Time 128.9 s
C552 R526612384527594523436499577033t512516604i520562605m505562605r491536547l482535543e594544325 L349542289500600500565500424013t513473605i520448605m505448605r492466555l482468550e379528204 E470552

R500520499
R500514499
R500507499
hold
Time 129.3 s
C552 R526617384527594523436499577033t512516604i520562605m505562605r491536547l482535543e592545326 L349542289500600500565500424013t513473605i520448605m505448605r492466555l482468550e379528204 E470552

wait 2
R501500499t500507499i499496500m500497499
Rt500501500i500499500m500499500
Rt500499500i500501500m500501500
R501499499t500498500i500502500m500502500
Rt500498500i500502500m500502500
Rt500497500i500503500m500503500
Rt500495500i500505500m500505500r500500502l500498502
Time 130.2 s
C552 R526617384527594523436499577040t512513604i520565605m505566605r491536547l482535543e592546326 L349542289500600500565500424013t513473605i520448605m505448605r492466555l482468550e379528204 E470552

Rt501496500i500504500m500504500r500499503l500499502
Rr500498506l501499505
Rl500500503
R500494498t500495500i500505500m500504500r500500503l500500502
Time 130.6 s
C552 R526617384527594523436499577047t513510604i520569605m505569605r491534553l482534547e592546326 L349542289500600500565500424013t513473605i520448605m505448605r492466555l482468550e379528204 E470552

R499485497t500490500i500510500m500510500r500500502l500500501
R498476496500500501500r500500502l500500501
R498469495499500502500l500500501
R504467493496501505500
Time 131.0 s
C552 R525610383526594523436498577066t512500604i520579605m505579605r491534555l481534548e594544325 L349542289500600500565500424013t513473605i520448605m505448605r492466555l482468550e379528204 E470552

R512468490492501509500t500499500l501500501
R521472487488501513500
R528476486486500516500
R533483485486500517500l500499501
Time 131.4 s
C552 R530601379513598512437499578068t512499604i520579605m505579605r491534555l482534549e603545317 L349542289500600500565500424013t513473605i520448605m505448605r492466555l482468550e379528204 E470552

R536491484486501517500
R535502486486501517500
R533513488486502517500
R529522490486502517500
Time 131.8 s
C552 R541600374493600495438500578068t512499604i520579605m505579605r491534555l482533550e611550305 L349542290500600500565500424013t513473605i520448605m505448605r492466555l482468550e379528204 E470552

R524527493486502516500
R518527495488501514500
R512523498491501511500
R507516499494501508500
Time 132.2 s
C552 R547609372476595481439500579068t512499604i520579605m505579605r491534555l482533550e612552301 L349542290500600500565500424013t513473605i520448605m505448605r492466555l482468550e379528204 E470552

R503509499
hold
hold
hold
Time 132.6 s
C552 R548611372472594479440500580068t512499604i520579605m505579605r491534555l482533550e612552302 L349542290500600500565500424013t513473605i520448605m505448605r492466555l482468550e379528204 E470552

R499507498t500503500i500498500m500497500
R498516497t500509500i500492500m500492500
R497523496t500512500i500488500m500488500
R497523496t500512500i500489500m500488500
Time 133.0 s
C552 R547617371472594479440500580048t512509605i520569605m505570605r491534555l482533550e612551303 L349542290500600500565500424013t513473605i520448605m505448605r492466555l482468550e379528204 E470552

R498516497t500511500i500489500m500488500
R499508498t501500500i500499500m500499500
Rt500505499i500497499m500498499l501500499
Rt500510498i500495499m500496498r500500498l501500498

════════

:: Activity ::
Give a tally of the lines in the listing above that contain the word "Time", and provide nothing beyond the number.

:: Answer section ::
10